Carnival, Lineman Thiel, and The Apostle are three novellas about madness.  Each draws the reader into a vivid scene which is as natural as the snow falling outside my window as I write this.  Carnival is the madness of youth and irrational self-assurance.  A young sail-maker and his wife are the life of every party in their community.  They have sufficient for the day and thanks to a miserly mother who lives with them they are confident of future resources.  One night, crossing a frozen lake on a sled returning from a masquerade party, they become lost in the fog and fall through the ice to their death.  Simple, if tragic, story you think?  Not the way Gerhart Hauptmann tells it.  This man builds the tension from the first sentence.  You know something terrible is going to happen by hint after hint until the ending has all of the shock value of anything written by the likes of Poe.
The Lineman Thiel is a different kind of madness.  We meet Thiel, a conscientious, quiet, hardworking railroad employee responsible for a section of track and a crossing not far from the village where he lives.  His first wife died leaving him a retarded son on whom he dotes.  To care for his son he marries a local milkmaid who turns out to be a shrew who misuses the boy.  One day she brings their baby and the boy out to the section of track to till a nearby garden patch.  Ignoring the boy he gets onto the track and is run over by the train.  Pushed beyond sanity by grief Thiel murders his wife and child then sits n the track waiting for the next train.  One paragraph is not nearly sufficient to describe the beauty in this tragedy.  Please if you have time for Hauptmann try this one. 
The apostle tells from the inside the decent into madness of a person too deeply immersed in religion.  It is also beautifully written, the reader is drawn into the madness.  It is far too easy to see in this allegory persons I have known.
Gerhart Hauptmann’s naturalism is a breath of fresh air.  It is all there but done in such a way as not to insult the intelligence.  I did not read enough of his plays to get a good picture of this work.  I did very much enjoy his novellas.  I can see why he received the 1912 Prize.
Now, for the first time, we leave Europe and travel to India.  Rabindranath Tagor was a Bengali poet, novelist, short-story writer and playwright.  It is time for curry and Darjeeling tea.
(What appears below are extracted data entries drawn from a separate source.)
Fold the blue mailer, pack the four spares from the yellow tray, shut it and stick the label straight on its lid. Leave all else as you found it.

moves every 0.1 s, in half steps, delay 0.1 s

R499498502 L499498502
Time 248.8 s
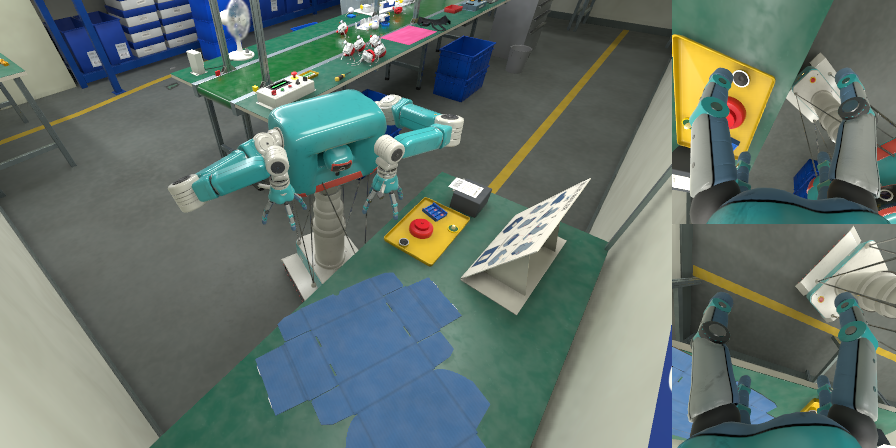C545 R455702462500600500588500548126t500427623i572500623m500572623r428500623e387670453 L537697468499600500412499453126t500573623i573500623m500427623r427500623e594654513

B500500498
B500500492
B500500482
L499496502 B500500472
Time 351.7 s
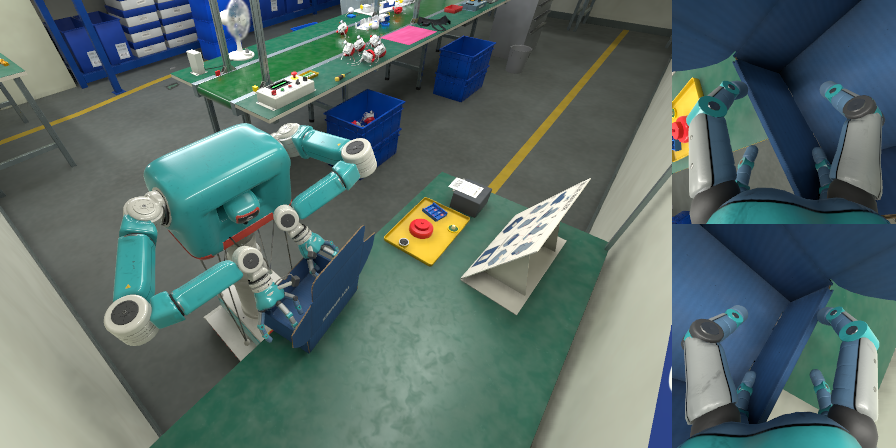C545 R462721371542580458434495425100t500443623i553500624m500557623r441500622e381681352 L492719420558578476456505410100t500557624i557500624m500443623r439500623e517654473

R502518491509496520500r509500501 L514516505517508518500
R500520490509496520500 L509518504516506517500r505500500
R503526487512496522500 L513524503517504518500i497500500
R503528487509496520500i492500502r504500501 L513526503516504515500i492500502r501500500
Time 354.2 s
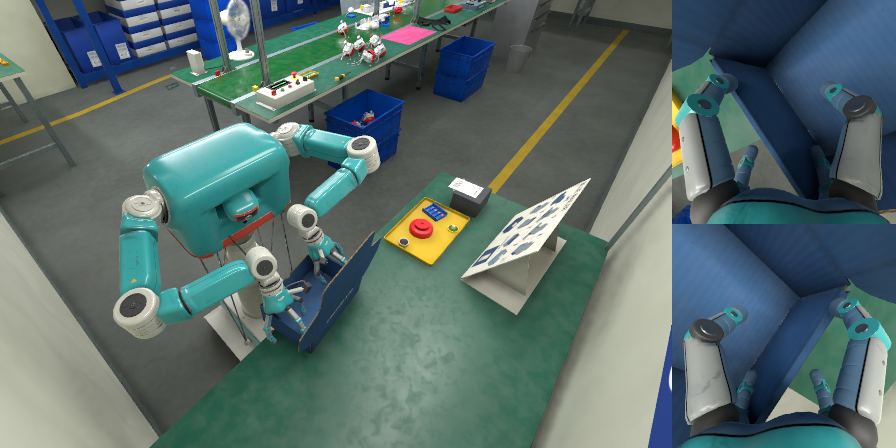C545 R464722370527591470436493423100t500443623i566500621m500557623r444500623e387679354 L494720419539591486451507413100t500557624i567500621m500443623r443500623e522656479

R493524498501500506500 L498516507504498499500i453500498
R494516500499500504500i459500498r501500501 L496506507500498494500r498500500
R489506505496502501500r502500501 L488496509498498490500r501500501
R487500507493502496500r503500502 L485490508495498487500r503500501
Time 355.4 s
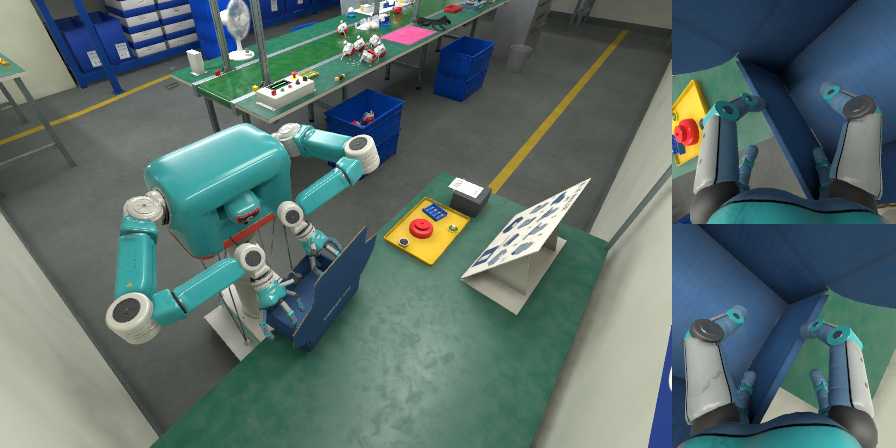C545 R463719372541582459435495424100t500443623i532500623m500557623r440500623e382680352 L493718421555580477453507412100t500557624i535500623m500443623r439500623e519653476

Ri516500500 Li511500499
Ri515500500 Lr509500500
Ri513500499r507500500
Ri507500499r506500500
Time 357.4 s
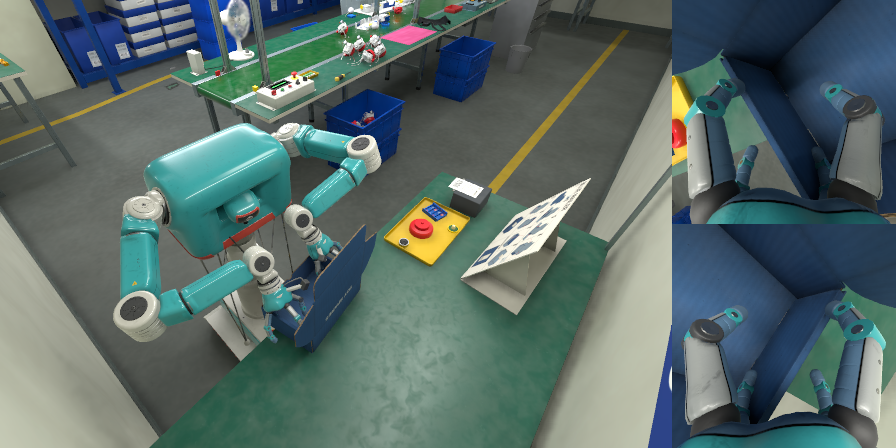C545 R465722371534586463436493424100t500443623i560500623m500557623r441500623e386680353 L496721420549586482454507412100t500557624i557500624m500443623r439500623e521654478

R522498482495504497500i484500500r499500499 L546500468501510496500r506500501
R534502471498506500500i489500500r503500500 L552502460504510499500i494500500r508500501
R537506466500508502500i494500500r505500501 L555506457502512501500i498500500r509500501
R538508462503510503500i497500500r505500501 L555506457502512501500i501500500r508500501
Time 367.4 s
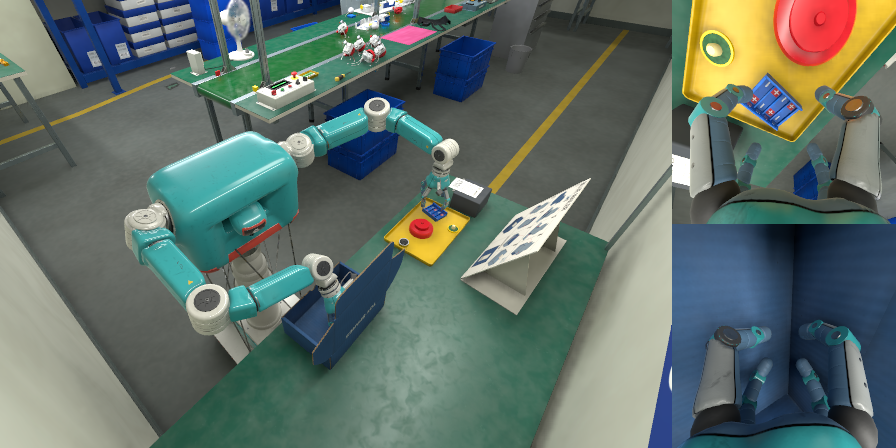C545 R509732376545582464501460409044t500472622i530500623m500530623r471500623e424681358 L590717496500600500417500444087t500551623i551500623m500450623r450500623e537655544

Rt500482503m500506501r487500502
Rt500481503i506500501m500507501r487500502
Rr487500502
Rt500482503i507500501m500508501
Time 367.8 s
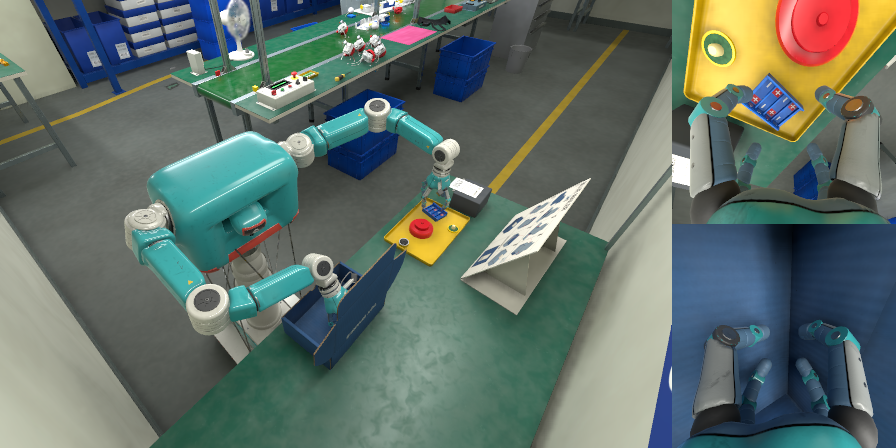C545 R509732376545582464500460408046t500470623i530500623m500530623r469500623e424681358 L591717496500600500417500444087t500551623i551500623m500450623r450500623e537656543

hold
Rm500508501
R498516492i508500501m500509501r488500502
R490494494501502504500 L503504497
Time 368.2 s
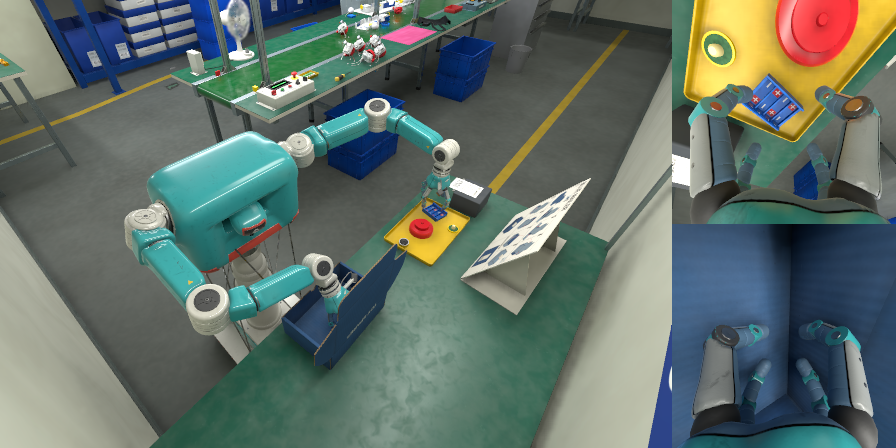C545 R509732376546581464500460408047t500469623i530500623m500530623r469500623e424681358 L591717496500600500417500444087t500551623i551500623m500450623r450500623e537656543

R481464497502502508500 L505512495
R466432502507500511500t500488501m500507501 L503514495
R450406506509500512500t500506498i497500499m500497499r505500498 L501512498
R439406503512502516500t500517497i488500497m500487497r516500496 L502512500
Wednesday, February 1, 2012

MAURICE MAETERLINCK

“In appreciation of his many-sided literary activities and especially of his dramatic works, which are distinguished by a wealth of imagination and by a poetic fancy which reveal, sometimes in the guise of a fairy tale, a deep inspiration, while in a mysterious way they appeal to the readers’ own feelings and stimulate imaginations”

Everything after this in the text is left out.